What happened next was a blur.  A shadow appeared in front of him.  He saw the black, blocky silhouette grow from a point to block out the luminescent walls behind it as it with wing like shapes.  It enveloped him and pierced his shoulders with steely talons.  And the next thing he knew he was being hoisted into the sky, like a fish caught by those fishing birds used to watch from the pier when he was a boy.  What was it?  Where did it mean to do with him?  Every flap of the creatures' wings stole the breath from his lungs.

As he was hoisted skyward, the many features of the room below his dangling feet coalesced into a monstrous whole.  The textures, the ridges, the bumps, all the geometric clues combined to form something akin to the mouth of a starfish - and yet of such an enormous size to fill a chamber two hundred meters across.  From up here he could even see it shift and squirm, as if convulsing in rage.  How could he have missed that before?  He felt his stomach lurch as his mind returned him once again to that evil slime slicked chamber.

And yet he had fresh peril.  Who was his captor?  He strained his neck to look around but with the way he was clutched he could see little nothing but periodic curtains of red as each downbeat of the creatures' wings brought them before his eyes.  Topper looked before him - that strange triangular tower was now in front of them and they were headed straight toward it.  What could he do now?  He was powerless.  He blessed his ancestors once again and hoped for the best.

As they drew closer, Topper spied a porch jutting from the tower and before an ornate door set into the tower itself.  In another second, he was sprawled across it, having been set down not too unkindly by the creature that had been carrying him.  He crouched there, he knew not how long, trembling on his hands and knees until his breath gradually slowed back to its normal rate.  And then he stayed there, it seemed, that long again until he had composed him self well enough to lift his head.  And that's when he saw her.  Perched on the railing, not unlike the many gargoyles that adorned the palace below, was a demon woman.  Her skin was red as the setting sun and the black horns adorning her head spiraled outward from beneath neatly cropped black hair.  She smiled from her perch with a self assured smirk.   "Hello.  I'm Izre."
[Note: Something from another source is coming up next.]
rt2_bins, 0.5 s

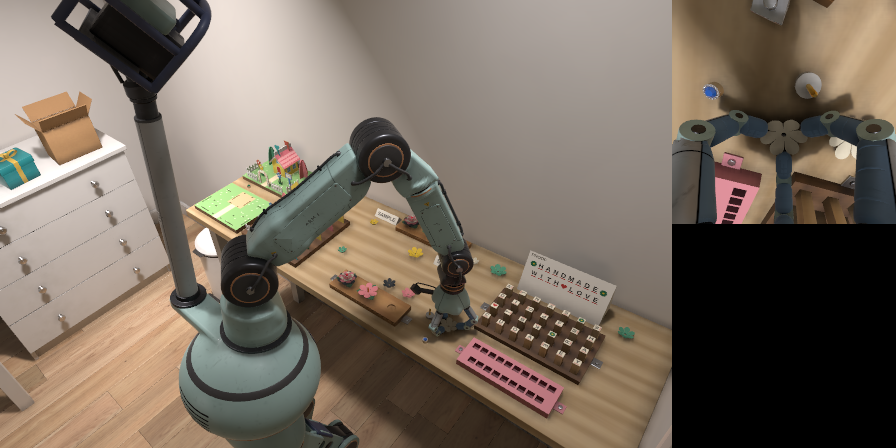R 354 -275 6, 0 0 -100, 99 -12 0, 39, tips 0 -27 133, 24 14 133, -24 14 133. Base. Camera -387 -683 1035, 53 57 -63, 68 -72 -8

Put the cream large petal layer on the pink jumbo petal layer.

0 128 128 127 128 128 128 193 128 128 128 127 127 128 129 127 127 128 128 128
In the day that followed, Izre told Topper many things about the land he was now in.  She told him about the strange fungi that thrived in this twilight world and gave Topper a medicine lest the spores he has been inhaling should turn him into one of those mounds of fungus he has seen in the castle.  She hold him of the giant uradid that he had nearly fallen victim to that had grown in the round chamber, and how it was in fact one of the many strange species of fungi that live in this land.  Finally she told him of her own work, how she had come to this tower some months ago to research the unique fungi that grew in this part of the Eventide.  She had been watching when she saw Topper approach the palace.  She had followed him to see what he was up to and when he fell to the uradid, determined to come to his rescue.  Topper told her how grateful he was.
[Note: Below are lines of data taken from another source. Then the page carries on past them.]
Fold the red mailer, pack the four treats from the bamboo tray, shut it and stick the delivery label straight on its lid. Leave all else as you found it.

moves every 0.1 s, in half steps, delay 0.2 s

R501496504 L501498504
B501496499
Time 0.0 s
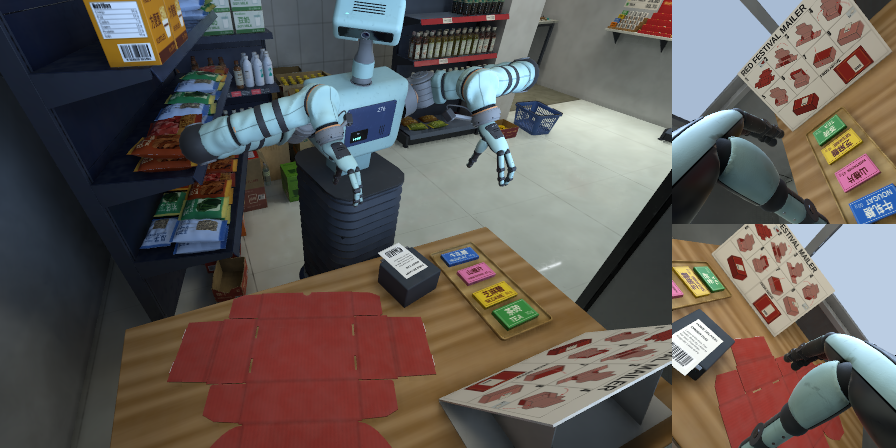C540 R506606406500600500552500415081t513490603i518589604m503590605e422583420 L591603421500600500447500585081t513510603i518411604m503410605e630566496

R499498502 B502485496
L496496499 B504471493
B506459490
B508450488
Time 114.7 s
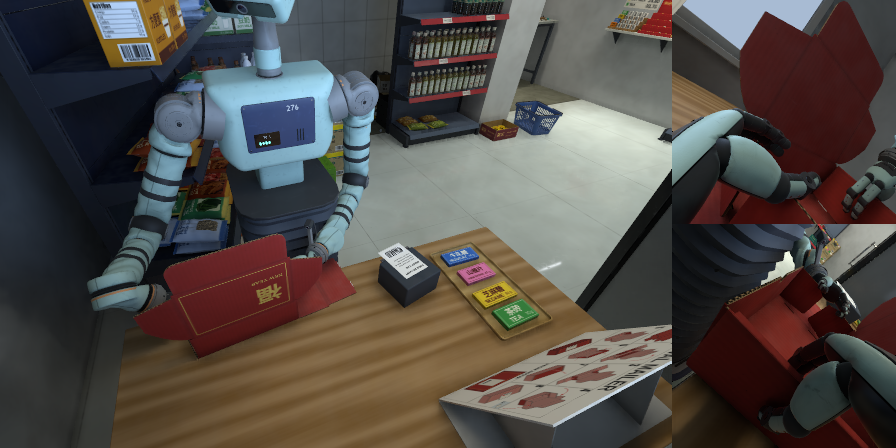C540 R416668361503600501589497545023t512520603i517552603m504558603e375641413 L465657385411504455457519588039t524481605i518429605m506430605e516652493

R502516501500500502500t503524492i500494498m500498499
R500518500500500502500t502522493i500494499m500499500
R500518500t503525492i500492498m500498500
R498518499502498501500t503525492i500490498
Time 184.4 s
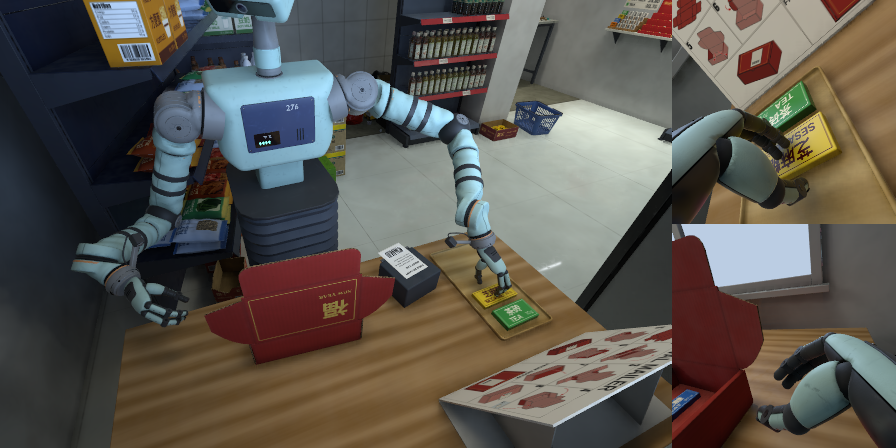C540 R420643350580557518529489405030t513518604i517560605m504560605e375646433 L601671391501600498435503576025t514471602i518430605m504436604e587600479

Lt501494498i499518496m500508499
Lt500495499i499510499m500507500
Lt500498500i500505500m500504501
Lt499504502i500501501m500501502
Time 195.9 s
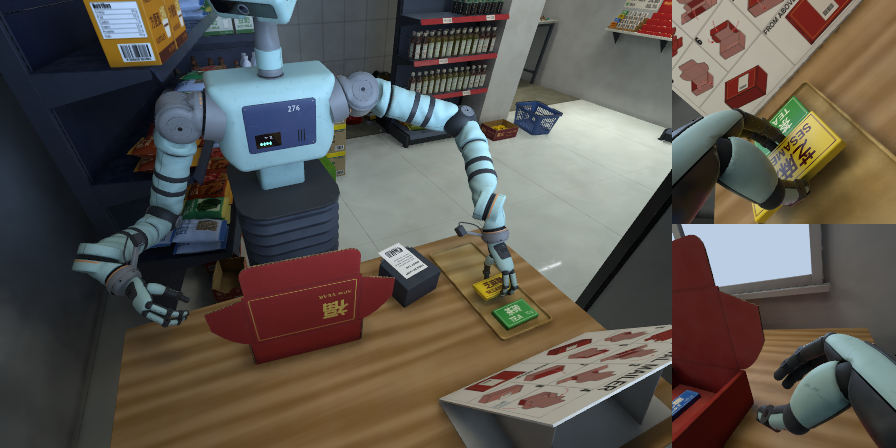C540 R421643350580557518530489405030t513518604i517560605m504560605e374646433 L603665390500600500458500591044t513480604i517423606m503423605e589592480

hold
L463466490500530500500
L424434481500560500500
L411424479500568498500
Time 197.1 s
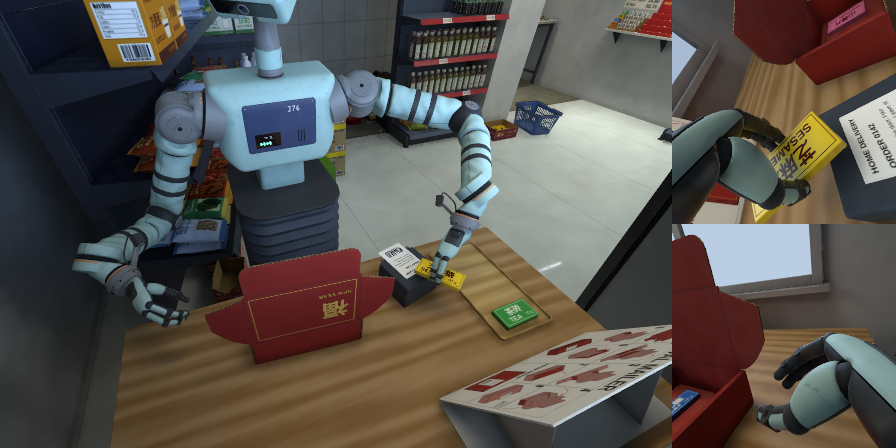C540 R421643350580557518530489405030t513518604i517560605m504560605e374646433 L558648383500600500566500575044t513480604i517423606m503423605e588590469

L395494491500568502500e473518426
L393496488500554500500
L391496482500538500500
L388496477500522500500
Izre had prepared a room for him in a lower room of the tower.  Topper was pleased to see Izre had found his pack and brought it to his new room.  Izre warned him not to venture back into the palace and Topper nodded - he didn't need to be told again.
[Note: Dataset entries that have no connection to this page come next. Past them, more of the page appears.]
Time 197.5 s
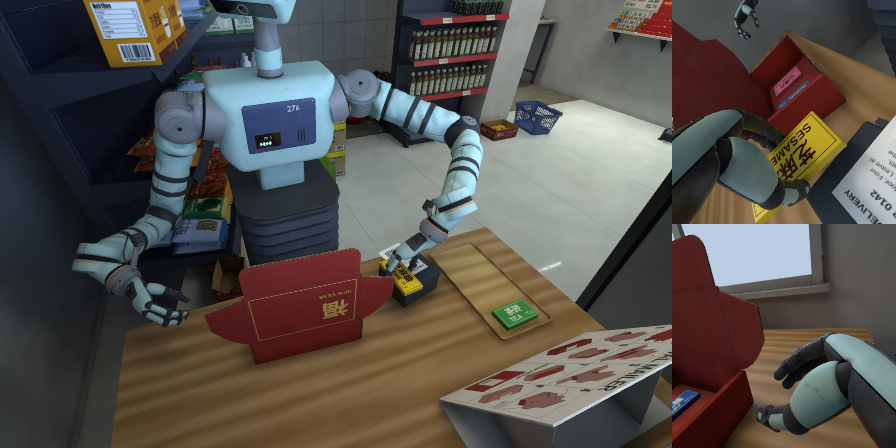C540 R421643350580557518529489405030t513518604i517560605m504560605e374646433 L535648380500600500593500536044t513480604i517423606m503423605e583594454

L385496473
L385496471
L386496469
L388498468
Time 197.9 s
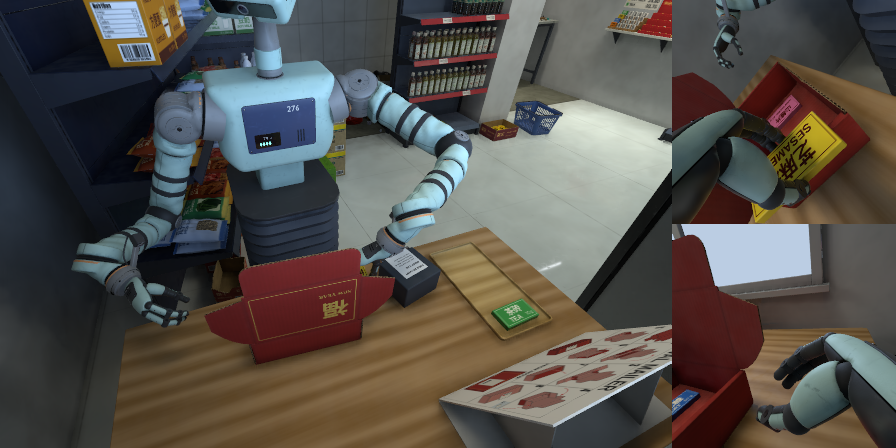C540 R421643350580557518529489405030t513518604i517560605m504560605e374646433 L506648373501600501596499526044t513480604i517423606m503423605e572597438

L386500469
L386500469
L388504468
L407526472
That evening Topper lay in the soft bed in the lower chamber and gazed absently through the window.  The events of the day tumbled though his mind again and again.  He shuddered at the thought of the uradid, of its acidic slime, of its horrid gaping mouth.  He rubbed his fur.  The bath had done him good, but some of it was still coming out in patches.  He sighed, then propped himself up on his elbows.  He reached for his pack and dug through until his fingers closed on that old brass sextant once more.  Through his window he could see his jewel hanging in the sky and twinkling down at him.  Tomorrow, he knew, it would fall.